なお、標識掲示に違反が認められた場合や、喫煙専用室の基準不足に対する知事の是正勧告に従わない場合には、管理権原者が最大50万円の過料に処される。また、喫煙専用室以外の屋内で喫煙した者にも最大30万円の過料が処される。従業員のためにバックヤードにも喫煙専用室を設置するのか、禁煙を推奨するか、企業によって判断が分かれそうだ。



加熱式専用ホールは不可

一般的に消費されるたばこは、燃焼させる従来の紙巻きたばこと、近年普及が進む加熱式たばこに大別される。よく似たものに電子たばこがあるが、電気加熱した液体の蒸気を吸引する電子たばこは、たばこ葉が使用されていないため、日本国内では「たばこ製品」として販売されていないものだ。

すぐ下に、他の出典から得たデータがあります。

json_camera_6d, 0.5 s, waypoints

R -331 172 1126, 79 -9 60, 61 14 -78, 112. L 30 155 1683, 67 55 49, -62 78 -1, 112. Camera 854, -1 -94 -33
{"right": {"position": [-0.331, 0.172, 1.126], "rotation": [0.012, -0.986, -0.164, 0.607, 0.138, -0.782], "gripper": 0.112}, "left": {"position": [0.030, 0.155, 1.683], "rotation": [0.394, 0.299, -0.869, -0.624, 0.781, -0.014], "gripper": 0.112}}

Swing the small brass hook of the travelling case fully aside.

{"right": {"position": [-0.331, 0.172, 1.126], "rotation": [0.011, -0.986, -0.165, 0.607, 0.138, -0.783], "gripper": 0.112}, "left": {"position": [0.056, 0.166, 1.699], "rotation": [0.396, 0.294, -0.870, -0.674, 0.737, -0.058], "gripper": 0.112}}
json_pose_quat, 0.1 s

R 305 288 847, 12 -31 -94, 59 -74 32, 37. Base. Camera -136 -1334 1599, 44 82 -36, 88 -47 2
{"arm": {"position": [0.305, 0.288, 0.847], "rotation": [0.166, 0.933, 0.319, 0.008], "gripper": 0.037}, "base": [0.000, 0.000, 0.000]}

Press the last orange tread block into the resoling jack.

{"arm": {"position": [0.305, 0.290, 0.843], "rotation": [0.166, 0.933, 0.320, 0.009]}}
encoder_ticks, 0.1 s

厚生労働大臣は加熱式たばこのうち、たばこから発生する煙(蒸気を含む)が他人の健康を損なうおそれがあることが明らかでないたばこを「指定たばこ」と指定する。指定たばこだけを喫煙できる「指定たばこ専用喫煙室」では、遊技や飲食サービスなどと同時に提供できる。

しかしここまでを鵜呑みにして、フロア全体を指定たばこの喫煙が可能な「指定たばこ専用ホール」とする考えは早計だ。厚生労働省健康局長が地方自治体の首長に発した文書には、「指定たばこ専用喫煙室は(屋内の)一部に設置できる」という点から、「全部を指定たばこ専用喫煙室にすることは認められない」と明記している。また、客席とバックヤードといった分け方で、どちらかを指定たばこ専用喫煙室、禁煙エリアとすることも不可だ。

なお、一見すると指定たばこは、受動喫煙による健康被害の度合いが極めて低いように感じられるが、指定たばこ専用喫煙室の設置基準は、紙巻きたばこの喫煙専用室と同様の扱いとなっている。